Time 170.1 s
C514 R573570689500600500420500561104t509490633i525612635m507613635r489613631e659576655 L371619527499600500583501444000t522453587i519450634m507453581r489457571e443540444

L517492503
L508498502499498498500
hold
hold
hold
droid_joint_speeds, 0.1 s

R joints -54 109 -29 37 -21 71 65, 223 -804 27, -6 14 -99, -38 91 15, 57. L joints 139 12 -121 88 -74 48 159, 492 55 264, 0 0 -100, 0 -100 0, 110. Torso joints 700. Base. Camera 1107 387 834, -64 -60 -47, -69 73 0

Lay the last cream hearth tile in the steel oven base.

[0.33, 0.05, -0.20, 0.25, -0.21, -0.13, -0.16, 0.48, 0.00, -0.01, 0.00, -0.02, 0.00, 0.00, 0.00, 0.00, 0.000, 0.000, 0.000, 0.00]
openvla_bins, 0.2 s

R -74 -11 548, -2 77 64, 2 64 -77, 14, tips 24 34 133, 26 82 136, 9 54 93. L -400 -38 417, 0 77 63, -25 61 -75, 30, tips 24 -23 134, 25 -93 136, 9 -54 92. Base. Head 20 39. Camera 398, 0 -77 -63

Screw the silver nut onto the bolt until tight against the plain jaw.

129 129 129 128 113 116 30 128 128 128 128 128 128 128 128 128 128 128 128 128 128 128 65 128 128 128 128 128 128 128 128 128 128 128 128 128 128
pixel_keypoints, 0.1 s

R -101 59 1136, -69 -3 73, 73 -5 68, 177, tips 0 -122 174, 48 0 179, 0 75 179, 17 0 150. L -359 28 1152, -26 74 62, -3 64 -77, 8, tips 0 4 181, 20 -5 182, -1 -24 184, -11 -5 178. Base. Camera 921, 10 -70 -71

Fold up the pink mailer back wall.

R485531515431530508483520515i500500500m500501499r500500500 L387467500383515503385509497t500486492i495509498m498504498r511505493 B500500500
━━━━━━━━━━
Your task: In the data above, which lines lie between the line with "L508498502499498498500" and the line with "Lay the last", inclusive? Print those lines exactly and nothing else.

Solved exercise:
L508498502499498498500
hold
hold
hold
droid_joint_speeds, 0.1 s

R joints -54 109 -29 37 -21 71 65, 223 -804 27, -6 14 -99, -38 91 15, 57. L joints 139 12 -121 88 -74 48 159, 492 55 264, 0 0 -100, 0 -100 0, 110. Torso joints 700. Base. Camera 1107 387 834, -64 -60 -47, -69 73 0

Lay the last cream hearth tile in the steel oven base.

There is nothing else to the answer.